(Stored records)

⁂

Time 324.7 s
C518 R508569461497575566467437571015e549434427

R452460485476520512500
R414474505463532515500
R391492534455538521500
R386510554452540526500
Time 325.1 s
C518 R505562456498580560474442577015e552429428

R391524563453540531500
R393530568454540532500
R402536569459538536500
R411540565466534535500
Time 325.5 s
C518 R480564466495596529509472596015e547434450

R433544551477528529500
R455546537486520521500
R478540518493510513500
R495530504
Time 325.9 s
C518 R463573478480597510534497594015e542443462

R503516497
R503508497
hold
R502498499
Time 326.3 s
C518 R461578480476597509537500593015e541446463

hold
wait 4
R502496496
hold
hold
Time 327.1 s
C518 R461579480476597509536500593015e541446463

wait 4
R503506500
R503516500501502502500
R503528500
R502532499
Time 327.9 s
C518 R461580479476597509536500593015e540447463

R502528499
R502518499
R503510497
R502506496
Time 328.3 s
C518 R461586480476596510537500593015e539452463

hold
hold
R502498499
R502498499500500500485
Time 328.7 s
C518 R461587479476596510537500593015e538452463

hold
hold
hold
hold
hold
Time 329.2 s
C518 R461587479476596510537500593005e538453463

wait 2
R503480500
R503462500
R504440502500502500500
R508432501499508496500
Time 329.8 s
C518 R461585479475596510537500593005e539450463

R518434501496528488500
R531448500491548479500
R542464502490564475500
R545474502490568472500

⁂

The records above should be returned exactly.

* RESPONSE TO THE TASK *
Time 324.7 s
C518 R508569461497575566467437571015e549434427

R452460485476520512500
R414474505463532515500
R391492534455538521500
R386510554452540526500
Time 325.1 s
C518 R505562456498580560474442577015e552429428

R391524563453540531500
R393530568454540532500
R402536569459538536500
R411540565466534535500
Time 325.5 s
C518 R480564466495596529509472596015e547434450

R433544551477528529500
R455546537486520521500
R478540518493510513500
R495530504
Time 325.9 s
C518 R463573478480597510534497594015e542443462

R503516497
R503508497
hold
R502498499
Time 326.3 s
C518 R461578480476597509537500593015e541446463

hold
wait 4
R502496496
hold
hold
Time 327.1 s
C518 R461579480476597509536500593015e541446463

wait 4
R503506500
R503516500501502502500
R503528500
R502532499
Time 327.9 s
C518 R461580479476597509536500593015e540447463

R502528499
R502518499
R503510497
R502506496
Time 328.3 s
C518 R461586480476596510537500593015e539452463

hold
hold
R502498499
R502498499500500500485
Time 328.7 s
C518 R461587479476596510537500593015e538452463

hold
hold
hold
hold
hold
Time 329.2 s
C518 R461587479476596510537500593005e538453463

wait 2
R503480500
R503462500
R504440502500502500500
R508432501499508496500
Time 329.8 s
C518 R461585479475596510537500593005e539450463

R518434501496528488500
R531448500491548479500
R542464502490564475500
R545474502490568472500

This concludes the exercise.